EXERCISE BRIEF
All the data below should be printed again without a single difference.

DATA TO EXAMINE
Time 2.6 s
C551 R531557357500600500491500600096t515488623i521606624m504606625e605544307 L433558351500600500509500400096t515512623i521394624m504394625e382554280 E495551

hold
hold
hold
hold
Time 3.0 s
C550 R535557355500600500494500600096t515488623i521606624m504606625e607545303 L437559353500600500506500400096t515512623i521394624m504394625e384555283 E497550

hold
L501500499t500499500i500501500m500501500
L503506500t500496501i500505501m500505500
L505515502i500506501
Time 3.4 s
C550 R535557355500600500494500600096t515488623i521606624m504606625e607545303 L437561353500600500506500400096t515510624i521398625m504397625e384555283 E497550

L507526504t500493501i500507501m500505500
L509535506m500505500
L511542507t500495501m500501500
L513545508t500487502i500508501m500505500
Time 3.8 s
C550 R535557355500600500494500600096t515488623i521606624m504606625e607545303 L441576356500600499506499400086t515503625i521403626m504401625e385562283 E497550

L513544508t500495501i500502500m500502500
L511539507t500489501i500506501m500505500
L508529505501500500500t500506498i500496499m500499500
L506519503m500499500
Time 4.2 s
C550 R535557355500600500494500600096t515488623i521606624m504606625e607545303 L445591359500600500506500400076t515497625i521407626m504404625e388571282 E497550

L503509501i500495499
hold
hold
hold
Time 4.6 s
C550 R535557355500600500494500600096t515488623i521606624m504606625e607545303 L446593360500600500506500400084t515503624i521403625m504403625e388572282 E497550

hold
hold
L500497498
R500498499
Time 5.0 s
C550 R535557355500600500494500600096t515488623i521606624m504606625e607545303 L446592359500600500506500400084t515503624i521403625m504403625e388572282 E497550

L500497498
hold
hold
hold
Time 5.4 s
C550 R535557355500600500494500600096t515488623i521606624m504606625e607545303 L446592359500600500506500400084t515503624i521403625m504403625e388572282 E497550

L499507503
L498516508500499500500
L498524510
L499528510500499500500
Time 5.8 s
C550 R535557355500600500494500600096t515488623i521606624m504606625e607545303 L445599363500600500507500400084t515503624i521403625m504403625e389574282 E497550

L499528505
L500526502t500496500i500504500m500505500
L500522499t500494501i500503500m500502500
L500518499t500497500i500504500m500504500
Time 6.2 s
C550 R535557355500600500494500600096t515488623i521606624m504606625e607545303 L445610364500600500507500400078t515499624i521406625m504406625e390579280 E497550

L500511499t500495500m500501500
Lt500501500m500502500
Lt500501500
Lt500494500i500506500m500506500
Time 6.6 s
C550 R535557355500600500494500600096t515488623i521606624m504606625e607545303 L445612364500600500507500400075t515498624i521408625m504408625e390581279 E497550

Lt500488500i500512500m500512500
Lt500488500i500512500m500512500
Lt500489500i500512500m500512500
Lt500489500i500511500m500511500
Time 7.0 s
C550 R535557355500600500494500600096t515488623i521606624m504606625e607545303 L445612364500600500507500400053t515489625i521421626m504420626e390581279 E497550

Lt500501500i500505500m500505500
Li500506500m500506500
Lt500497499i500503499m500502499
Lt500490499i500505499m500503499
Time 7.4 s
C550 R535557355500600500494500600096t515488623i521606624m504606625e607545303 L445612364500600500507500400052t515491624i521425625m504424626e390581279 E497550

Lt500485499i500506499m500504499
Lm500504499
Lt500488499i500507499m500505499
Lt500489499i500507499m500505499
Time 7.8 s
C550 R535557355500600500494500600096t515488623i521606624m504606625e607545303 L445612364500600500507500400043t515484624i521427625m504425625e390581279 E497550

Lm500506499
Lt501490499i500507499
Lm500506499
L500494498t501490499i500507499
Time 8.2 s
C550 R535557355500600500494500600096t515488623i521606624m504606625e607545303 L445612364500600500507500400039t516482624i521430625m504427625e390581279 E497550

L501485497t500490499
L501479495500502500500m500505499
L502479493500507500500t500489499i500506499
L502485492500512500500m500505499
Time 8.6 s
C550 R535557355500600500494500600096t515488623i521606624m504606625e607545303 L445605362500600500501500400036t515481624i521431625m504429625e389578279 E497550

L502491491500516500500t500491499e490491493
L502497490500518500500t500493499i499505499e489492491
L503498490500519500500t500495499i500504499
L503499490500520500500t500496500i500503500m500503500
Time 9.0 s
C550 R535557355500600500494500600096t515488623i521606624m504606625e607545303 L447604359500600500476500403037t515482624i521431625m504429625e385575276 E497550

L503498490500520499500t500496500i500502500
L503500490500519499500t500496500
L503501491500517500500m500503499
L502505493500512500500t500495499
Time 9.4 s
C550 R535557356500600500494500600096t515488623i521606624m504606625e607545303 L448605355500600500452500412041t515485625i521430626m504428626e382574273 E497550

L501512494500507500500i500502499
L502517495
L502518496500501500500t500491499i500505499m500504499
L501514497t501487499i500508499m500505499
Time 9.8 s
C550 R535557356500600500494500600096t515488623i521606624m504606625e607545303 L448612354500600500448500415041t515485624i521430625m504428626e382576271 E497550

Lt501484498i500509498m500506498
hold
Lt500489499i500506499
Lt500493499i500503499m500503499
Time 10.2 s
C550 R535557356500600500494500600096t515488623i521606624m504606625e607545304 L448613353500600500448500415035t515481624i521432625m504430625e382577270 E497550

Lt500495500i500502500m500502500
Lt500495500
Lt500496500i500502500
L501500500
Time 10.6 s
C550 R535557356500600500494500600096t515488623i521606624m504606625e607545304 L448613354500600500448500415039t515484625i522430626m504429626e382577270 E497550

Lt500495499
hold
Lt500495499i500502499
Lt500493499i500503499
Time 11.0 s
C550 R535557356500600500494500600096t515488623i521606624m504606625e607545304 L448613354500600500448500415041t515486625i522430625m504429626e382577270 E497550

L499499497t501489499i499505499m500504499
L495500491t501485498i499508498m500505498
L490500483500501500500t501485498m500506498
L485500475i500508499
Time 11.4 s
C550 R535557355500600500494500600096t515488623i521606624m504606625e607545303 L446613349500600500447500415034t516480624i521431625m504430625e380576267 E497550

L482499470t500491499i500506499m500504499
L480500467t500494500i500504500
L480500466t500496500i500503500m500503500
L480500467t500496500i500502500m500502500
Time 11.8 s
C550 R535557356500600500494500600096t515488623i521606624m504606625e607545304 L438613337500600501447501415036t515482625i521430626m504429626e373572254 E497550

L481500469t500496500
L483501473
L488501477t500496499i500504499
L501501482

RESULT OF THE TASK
Time 2.6 s
C551 R531557357500600500491500600096t515488623i521606624m504606625e605544307 L433558351500600500509500400096t515512623i521394624m504394625e382554280 E495551

hold
hold
hold
hold
Time 3.0 s
C550 R535557355500600500494500600096t515488623i521606624m504606625e607545303 L437559353500600500506500400096t515512623i521394624m504394625e384555283 E497550

hold
L501500499t500499500i500501500m500501500
L503506500t500496501i500505501m500505500
L505515502i500506501
Time 3.4 s
C550 R535557355500600500494500600096t515488623i521606624m504606625e607545303 L437561353500600500506500400096t515510624i521398625m504397625e384555283 E497550

L507526504t500493501i500507501m500505500
L509535506m500505500
L511542507t500495501m500501500
L513545508t500487502i500508501m500505500
Time 3.8 s
C550 R535557355500600500494500600096t515488623i521606624m504606625e607545303 L441576356500600499506499400086t515503625i521403626m504401625e385562283 E497550

L513544508t500495501i500502500m500502500
L511539507t500489501i500506501m500505500
L508529505501500500500t500506498i500496499m500499500
L506519503m500499500
Time 4.2 s
C550 R535557355500600500494500600096t515488623i521606624m504606625e607545303 L445591359500600500506500400076t515497625i521407626m504404625e388571282 E497550

L503509501i500495499
hold
hold
hold
Time 4.6 s
C550 R535557355500600500494500600096t515488623i521606624m504606625e607545303 L446593360500600500506500400084t515503624i521403625m504403625e388572282 E497550

hold
hold
L500497498
R500498499
Time 5.0 s
C550 R535557355500600500494500600096t515488623i521606624m504606625e607545303 L446592359500600500506500400084t515503624i521403625m504403625e388572282 E497550

L500497498
hold
hold
hold
Time 5.4 s
C550 R535557355500600500494500600096t515488623i521606624m504606625e607545303 L446592359500600500506500400084t515503624i521403625m504403625e388572282 E497550

L499507503
L498516508500499500500
L498524510
L499528510500499500500
Time 5.8 s
C550 R535557355500600500494500600096t515488623i521606624m504606625e607545303 L445599363500600500507500400084t515503624i521403625m504403625e389574282 E497550

L499528505
L500526502t500496500i500504500m500505500
L500522499t500494501i500503500m500502500
L500518499t500497500i500504500m500504500
Time 6.2 s
C550 R535557355500600500494500600096t515488623i521606624m504606625e607545303 L445610364500600500507500400078t515499624i521406625m504406625e390579280 E497550

L500511499t500495500m500501500
Lt500501500m500502500
Lt500501500
Lt500494500i500506500m500506500
Time 6.6 s
C550 R535557355500600500494500600096t515488623i521606624m504606625e607545303 L445612364500600500507500400075t515498624i521408625m504408625e390581279 E497550

Lt500488500i500512500m500512500
Lt500488500i500512500m500512500
Lt500489500i500512500m500512500
Lt500489500i500511500m500511500
Time 7.0 s
C550 R535557355500600500494500600096t515488623i521606624m504606625e607545303 L445612364500600500507500400053t515489625i521421626m504420626e390581279 E497550

Lt500501500i500505500m500505500
Li500506500m500506500
Lt500497499i500503499m500502499
Lt500490499i500505499m500503499
Time 7.4 s
C550 R535557355500600500494500600096t515488623i521606624m504606625e607545303 L445612364500600500507500400052t515491624i521425625m504424626e390581279 E497550

Lt500485499i500506499m500504499
Lm500504499
Lt500488499i500507499m500505499
Lt500489499i500507499m500505499
Time 7.8 s
C550 R535557355500600500494500600096t515488623i521606624m504606625e607545303 L445612364500600500507500400043t515484624i521427625m504425625e390581279 E497550

Lm500506499
Lt501490499i500507499
Lm500506499
L500494498t501490499i500507499
Time 8.2 s
C550 R535557355500600500494500600096t515488623i521606624m504606625e607545303 L445612364500600500507500400039t516482624i521430625m504427625e390581279 E497550

L501485497t500490499
L501479495500502500500m500505499
L502479493500507500500t500489499i500506499
L502485492500512500500m500505499
Time 8.6 s
C550 R535557355500600500494500600096t515488623i521606624m504606625e607545303 L445605362500600500501500400036t515481624i521431625m504429625e389578279 E497550

L502491491500516500500t500491499e490491493
L502497490500518500500t500493499i499505499e489492491
L503498490500519500500t500495499i500504499
L503499490500520500500t500496500i500503500m500503500
Time 9.0 s
C550 R535557355500600500494500600096t515488623i521606624m504606625e607545303 L447604359500600500476500403037t515482624i521431625m504429625e385575276 E497550

L503498490500520499500t500496500i500502500
L503500490500519499500t500496500
L503501491500517500500m500503499
L502505493500512500500t500495499
Time 9.4 s
C550 R535557356500600500494500600096t515488623i521606624m504606625e607545303 L448605355500600500452500412041t515485625i521430626m504428626e382574273 E497550

L501512494500507500500i500502499
L502517495
L502518496500501500500t500491499i500505499m500504499
L501514497t501487499i500508499m500505499
Time 9.8 s
C550 R535557356500600500494500600096t515488623i521606624m504606625e607545303 L448612354500600500448500415041t515485624i521430625m504428626e382576271 E497550

Lt501484498i500509498m500506498
hold
Lt500489499i500506499
Lt500493499i500503499m500503499
Time 10.2 s
C550 R535557356500600500494500600096t515488623i521606624m504606625e607545304 L448613353500600500448500415035t515481624i521432625m504430625e382577270 E497550

Lt500495500i500502500m500502500
Lt500495500
Lt500496500i500502500
L501500500
Time 10.6 s
C550 R535557356500600500494500600096t515488623i521606624m504606625e607545304 L448613354500600500448500415039t515484625i522430626m504429626e382577270 E497550

Lt500495499
hold
Lt500495499i500502499
Lt500493499i500503499
Time 11.0 s
C550 R535557356500600500494500600096t515488623i521606624m504606625e607545304 L448613354500600500448500415041t515486625i522430625m504429626e382577270 E497550

L499499497t501489499i499505499m500504499
L495500491t501485498i499508498m500505498
L490500483500501500500t501485498m500506498
L485500475i500508499
Time 11.4 s
C550 R535557355500600500494500600096t515488623i521606624m504606625e607545303 L446613349500600500447500415034t516480624i521431625m504430625e380576267 E497550

L482499470t500491499i500506499m500504499
L480500467t500494500i500504500
L480500466t500496500i500503500m500503500
L480500467t500496500i500502500m500502500
Time 11.8 s
C550 R535557356500600500494500600096t515488623i521606624m504606625e607545304 L438613337500600501447501415036t515482625i521430626m504429626e373572254 E497550

L481500469t500496500
L483501473
L488501477t500496499i500504499
L501501482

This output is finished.